Algo mais que gostaria de acrescentar? 

Penso que toda atividade espiritual é, em sentido amplo, impessoal. Por exemplo: quando um trabalhador espírita vai proferir uma palestra, há todo um trabalho, realizado pela Espiritualidade Maior, anterior e concomitantemente à explanação. Daí que a palestra é apenas parte de um trabalho coletivo mais amplo. Neste cenário, creio que trabalhadores cônscios do papel que exercem (e de que são apenas peças de uma grande engrenagem) tendem a evitar dissensões e, caso elas ocorram, colocam o interesse do grupo e/ou Centro Espírita acima do seu próprio interesse. São esses os que dizem, aos companheiros de tarefa, esta frase: “Trabalhemos juntos e unamos os nossos esforços, a fim de que o Senhor, ao chegar, encontre acabada a obra” (O Evangelho segundo o Espiritismo, cap.XX, item V, p.356).  

Suas palavras finais. 

Vivemos um período sobremodo desafiador, em que tudo é mais intenso: a intolerância, o egoísmo (e seus consectários...), a maldade, o despautério, o desrespeito à própria integridade corporal, maus tratos de animais etc. Por outro lado, nunca houve tantas pessoas preocupadas com o meio ambiente, com a saúde mental do ser humano, com a dignidade dos animais etc. Soa contraditório esse estado de coisas, mas faz parte do processo natural de mudança que vem ocorrendo em nosso planeta. Diante deste contexto, penso que nossa responsabilidade é muito grande, em face de todo acervo de informações de que somos portadores.

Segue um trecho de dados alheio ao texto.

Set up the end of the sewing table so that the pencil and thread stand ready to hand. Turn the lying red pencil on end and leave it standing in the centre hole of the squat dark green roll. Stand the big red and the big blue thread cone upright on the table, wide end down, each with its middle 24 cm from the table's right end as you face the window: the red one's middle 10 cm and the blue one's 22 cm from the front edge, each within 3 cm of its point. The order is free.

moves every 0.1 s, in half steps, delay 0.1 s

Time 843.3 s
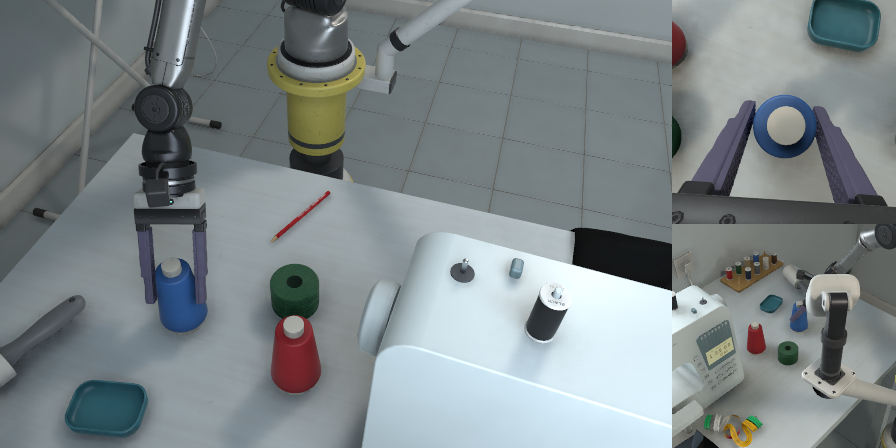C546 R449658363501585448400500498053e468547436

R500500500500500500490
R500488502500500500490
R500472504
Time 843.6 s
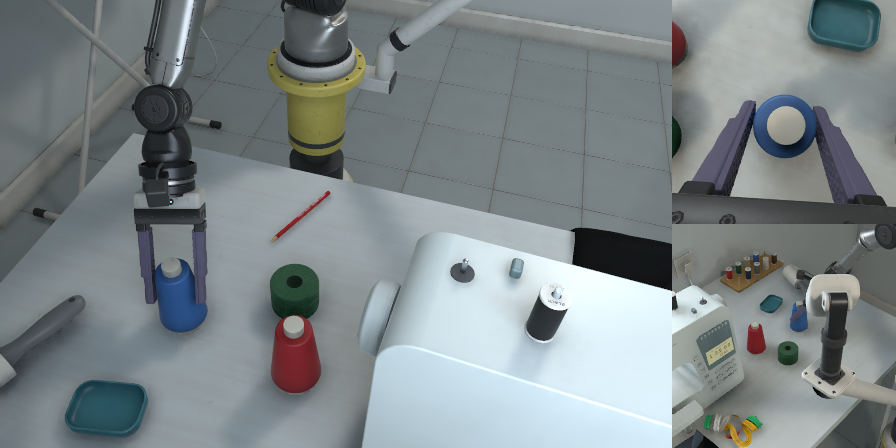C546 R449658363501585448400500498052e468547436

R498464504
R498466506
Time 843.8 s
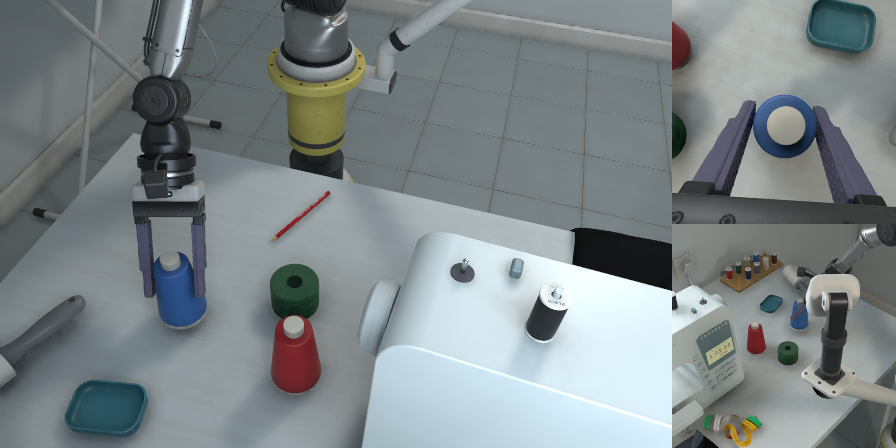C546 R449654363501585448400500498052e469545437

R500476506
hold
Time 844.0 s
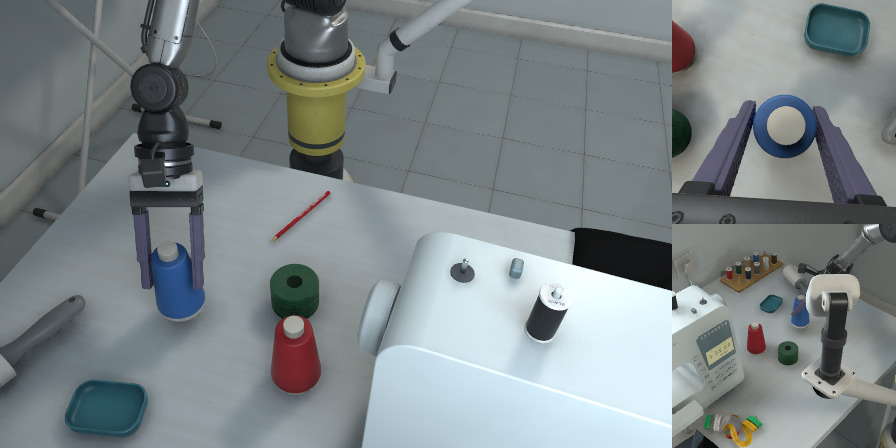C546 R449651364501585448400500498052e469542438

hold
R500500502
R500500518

Por isso, nada mais recomendável a nós do que o esforço constante para efetuar o que Kardec já efetuara no século XIX: a substancial transformação interior, pois que somente ela proporciona o que Wallace Leal V. Rodrigues, no prefácio da obra Viagem Espírita em 1862, chamou de “mágica interação”, isto é, “... a criatura vivendo no Espiritismo, o Espiritismo vivendo na criatura”. Deixo o meu abraço a todos os colaboradores da revista O Consolador e votos de paz e progresso, em todos os sentidos! Muito obrigado!